There are many reasons why a director may want to resign from a limited company. They may wish to retire or take on a new challenge. In some situations, they may have been asked to step down by other directors.
However, regardless of the reason for the resignation, there are important steps that must be followed to ensure that the resignation is completed correctly.
Let other directors know
An important first step is to let the other directors of the company know. Some directors make the mistaken assumption that alerting Companies House is the only action they need to take.
If the director who wants to resign is the sole director of the company, they need to ensure a new director is in place before their resignation. If they don’t do this the company could be struck from the register at Companies House.
From a practical point of view the director may also want to make customers and key stakeholders aware of their resignation, date of departure and who their contact at the business will be moving forward.
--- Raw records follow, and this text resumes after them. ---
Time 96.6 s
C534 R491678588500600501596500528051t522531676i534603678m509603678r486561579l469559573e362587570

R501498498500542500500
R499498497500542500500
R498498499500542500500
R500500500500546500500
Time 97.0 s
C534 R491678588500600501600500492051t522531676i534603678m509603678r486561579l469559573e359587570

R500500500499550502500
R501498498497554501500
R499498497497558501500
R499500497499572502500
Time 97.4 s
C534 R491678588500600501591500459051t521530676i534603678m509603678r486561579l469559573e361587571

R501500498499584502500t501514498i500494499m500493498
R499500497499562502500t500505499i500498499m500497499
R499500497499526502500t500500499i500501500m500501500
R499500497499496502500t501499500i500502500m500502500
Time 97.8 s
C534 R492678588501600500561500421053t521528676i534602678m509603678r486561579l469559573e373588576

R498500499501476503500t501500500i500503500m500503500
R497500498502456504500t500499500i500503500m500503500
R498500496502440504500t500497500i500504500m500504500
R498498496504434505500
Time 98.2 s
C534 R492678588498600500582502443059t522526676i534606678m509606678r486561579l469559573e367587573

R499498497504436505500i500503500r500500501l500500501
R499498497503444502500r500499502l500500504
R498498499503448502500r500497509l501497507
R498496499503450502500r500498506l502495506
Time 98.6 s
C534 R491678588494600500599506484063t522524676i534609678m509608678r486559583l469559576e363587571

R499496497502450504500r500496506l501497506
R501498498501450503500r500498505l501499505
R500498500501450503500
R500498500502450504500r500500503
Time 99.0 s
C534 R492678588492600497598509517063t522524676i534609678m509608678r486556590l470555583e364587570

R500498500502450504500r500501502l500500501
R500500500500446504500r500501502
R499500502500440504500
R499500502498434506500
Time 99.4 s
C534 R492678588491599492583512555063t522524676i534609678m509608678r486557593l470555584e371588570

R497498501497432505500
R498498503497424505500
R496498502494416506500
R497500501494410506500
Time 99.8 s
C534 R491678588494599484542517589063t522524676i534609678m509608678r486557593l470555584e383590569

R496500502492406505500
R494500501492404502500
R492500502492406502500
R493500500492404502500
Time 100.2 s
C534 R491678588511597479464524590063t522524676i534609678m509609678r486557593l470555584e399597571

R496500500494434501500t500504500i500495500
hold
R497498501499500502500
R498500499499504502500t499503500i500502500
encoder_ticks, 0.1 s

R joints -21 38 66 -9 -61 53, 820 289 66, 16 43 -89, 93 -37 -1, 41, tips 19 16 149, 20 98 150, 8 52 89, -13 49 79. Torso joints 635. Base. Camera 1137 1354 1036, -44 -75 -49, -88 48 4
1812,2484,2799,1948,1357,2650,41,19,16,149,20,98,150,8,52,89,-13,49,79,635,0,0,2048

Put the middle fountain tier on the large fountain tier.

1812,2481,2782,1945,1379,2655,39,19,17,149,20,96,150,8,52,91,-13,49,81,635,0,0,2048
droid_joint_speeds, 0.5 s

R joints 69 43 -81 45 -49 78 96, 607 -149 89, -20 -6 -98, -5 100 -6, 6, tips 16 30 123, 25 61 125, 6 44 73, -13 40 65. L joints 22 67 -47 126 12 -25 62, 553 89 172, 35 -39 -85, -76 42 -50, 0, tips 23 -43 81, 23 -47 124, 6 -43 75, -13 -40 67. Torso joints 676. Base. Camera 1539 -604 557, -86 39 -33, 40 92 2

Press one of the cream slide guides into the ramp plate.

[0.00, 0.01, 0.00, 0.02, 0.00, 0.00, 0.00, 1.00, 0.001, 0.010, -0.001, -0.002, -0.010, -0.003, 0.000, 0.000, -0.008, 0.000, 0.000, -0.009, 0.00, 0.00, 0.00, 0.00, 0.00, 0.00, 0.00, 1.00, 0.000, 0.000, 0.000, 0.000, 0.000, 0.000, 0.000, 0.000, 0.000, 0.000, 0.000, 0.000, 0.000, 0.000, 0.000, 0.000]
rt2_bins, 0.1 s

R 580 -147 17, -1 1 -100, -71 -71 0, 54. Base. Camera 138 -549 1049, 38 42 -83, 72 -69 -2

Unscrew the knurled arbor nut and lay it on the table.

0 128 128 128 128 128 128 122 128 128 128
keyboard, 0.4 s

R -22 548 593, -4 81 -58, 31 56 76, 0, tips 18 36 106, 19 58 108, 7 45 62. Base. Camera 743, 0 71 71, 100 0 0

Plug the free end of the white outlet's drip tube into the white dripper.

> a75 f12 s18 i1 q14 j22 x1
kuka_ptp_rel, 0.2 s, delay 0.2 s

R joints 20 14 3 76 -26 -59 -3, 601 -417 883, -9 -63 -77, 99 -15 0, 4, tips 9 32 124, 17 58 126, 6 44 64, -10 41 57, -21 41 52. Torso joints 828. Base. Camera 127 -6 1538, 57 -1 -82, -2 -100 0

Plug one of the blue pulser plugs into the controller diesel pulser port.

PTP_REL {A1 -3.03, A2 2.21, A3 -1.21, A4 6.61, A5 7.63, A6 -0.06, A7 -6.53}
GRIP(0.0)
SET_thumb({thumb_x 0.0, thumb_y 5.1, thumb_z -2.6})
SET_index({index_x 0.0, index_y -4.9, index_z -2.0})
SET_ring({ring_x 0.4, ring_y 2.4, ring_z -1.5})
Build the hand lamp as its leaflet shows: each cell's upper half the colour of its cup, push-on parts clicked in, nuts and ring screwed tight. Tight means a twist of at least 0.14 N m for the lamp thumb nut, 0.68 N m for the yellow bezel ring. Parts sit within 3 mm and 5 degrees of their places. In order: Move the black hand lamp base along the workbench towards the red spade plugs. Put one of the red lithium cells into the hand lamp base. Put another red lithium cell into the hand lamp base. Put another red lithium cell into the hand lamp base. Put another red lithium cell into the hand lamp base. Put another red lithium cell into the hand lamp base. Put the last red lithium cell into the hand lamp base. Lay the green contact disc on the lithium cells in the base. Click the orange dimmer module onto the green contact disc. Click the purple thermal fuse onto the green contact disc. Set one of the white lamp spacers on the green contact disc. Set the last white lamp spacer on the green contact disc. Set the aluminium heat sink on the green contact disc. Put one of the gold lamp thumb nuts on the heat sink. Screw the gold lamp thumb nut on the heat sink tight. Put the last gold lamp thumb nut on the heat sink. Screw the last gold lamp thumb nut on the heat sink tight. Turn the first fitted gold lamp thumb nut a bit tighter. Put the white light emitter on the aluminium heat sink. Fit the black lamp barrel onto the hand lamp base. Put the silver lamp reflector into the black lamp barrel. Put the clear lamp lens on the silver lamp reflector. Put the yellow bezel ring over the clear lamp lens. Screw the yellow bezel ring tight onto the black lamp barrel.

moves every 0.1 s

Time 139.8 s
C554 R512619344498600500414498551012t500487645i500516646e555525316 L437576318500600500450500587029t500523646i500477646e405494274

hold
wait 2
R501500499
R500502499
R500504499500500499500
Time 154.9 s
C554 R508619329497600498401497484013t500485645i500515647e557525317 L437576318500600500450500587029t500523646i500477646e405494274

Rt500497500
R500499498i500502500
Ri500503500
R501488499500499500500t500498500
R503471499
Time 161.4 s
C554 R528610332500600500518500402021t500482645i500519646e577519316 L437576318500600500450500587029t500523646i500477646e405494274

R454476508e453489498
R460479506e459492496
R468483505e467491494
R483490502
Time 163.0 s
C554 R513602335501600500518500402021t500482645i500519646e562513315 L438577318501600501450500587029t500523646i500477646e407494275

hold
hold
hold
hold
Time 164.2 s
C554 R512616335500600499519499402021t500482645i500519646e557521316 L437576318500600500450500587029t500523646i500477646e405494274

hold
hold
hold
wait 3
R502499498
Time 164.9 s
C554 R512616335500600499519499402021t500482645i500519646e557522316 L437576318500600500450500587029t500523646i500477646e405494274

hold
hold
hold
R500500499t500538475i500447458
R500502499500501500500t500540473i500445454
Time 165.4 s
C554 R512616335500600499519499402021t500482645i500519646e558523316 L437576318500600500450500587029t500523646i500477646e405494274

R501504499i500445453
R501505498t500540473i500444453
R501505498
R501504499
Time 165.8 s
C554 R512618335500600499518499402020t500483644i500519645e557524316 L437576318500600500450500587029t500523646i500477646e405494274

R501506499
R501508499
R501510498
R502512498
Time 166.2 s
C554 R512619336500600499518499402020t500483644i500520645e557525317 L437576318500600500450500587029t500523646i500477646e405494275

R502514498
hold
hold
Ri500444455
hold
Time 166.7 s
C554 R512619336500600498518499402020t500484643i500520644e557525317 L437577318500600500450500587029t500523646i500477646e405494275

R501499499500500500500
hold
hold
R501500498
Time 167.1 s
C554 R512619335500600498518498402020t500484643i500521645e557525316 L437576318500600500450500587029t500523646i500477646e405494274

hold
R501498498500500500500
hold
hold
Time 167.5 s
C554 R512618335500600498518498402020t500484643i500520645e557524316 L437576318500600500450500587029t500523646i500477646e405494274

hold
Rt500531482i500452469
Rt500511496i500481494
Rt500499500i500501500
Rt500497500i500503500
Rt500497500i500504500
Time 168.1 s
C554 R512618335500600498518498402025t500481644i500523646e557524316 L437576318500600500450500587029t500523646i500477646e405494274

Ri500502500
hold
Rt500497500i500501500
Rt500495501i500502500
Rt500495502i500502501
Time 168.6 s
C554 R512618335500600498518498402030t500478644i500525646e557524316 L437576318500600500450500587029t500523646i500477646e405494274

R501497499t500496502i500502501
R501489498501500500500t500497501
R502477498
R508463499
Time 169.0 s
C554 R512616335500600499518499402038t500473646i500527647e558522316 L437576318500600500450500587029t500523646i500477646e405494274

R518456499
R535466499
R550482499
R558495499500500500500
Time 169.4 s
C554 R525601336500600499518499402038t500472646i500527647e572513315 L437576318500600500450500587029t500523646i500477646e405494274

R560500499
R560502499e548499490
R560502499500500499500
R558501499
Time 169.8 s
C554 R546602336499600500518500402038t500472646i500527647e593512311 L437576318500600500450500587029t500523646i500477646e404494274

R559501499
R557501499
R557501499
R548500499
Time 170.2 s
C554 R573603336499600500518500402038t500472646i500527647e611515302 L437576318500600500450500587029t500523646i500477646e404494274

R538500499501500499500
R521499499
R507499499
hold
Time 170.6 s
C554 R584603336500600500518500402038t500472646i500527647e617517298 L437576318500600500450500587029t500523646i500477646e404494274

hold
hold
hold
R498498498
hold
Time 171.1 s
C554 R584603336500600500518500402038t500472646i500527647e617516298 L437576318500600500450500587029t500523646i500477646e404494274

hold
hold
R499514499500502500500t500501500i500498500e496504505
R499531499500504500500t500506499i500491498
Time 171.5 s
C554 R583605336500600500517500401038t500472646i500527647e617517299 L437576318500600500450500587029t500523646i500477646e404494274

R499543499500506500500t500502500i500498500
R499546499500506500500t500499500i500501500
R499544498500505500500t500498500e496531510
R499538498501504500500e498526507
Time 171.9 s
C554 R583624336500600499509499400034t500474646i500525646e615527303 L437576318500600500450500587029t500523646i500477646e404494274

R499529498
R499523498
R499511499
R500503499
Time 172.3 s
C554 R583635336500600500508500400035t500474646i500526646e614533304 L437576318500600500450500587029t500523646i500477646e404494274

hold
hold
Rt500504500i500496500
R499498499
Write a letter of resignation
Although there is more to the resignation of a director than a letter of resignation, it is still a vital step in the process. The letter will need to be sent to the company, ideally including the proposed date of resignation.
Check legal documents and agreements
The resignation process may depend on what is set out in various legal documents and agreements. As such, an important step is to review these documents to ensure that the correct process is followed.
This includes the director’s service agreement or employment contract (if there is one) to check if there is a required resignation process.
The terms of any existing shareholders agreement should also be checked for the required process and consequences of resignation. For example, if the director is also a shareholder they may need to transfer their shares for a certain price. Shareholders’ consent may also be required to authorise the resignation.
The company’s articles of association may also include details of the resignation process and these should also be reviewed.
Some directors may make loans to the company, or the company may have made a loan to the director. If this is the case, the relevant loan agreement must be verified. The balance should be checked as well as the repayment terms to verify how the resignation might affect the loan and repayment schedule.
Get confirmation of company’s approval
A board resolution or board minutes are typically required to confirm the company’s approval of the resignation. This may be subject to any variations which may be required depending on the terms of the documents outlined above.
Notify Companies House
Companies House will need to be notified of the director’s resignation within fourteen days of the resignation by filing a TM01 form at Companies House.
After a director has resigned from a limited company, they will no longer have any legal responsibilities for the company and if the business encounters financial difficulties in the future there will be no impact on the director who has resigned, provided that they have followed the steps referred to in this article.